Se nella maggior parte dei casi un partner narciso è ricercato per accrescere a propria volta una stima di sè troppo fragile, è anche vero che la sua frequentazione può nascondere un lato insospettabile. Un compagno emotivamente scialbo può permettere, a chi si è scottato in passato, di difendersi dall'amore e dai suoi rischi, dalla vera condivisione e dal dramma della perdita. Come si può perdere infatti un uomo che di fatto non c'è?
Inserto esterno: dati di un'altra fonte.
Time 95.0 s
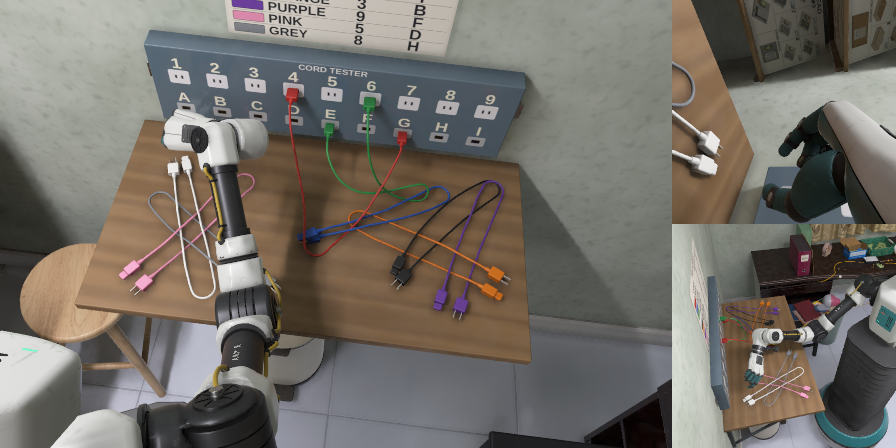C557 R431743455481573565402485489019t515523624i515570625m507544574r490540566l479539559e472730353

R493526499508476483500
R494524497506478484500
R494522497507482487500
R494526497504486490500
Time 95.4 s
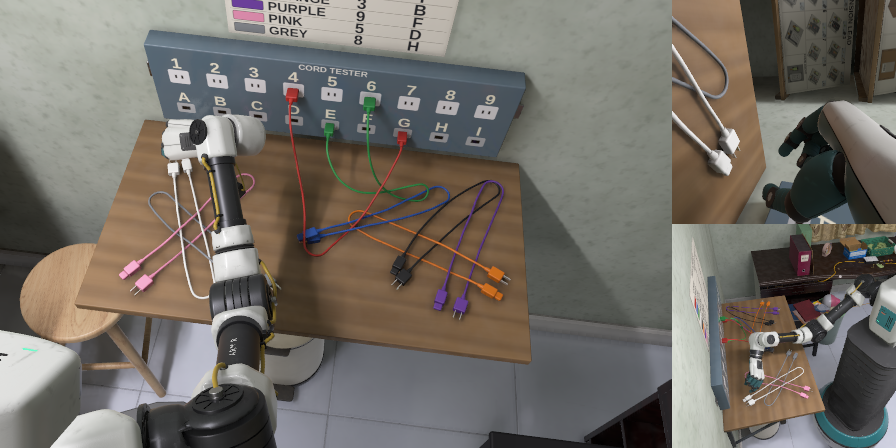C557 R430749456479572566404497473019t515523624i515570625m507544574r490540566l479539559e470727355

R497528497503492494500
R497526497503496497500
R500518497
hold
Perché un narciso chieda una terapia bisogna che qualcosa nel suo sistema di specchi si rompa. Un lutto, una perdita possono portare alla luce le sue insicurezze e spingerlo a domandare aiuto. Ma perché intraprenda un lavoro psichico che non si limiti a ricercare nella terapia lo specchio perduto deve compiere un altro passo, per lui vertiginoso. Guardare in faccia e integrare la propria ed altrui mancanza come dimensione inaggirabile dell'esistenza. Trovare cioè gusto nella prosaicità del vivere e del relazionarsi all'altro senza aspettative, prendendo ciò che c'è per quello che è, nella sua imperfetta bellezza ed insignificanza.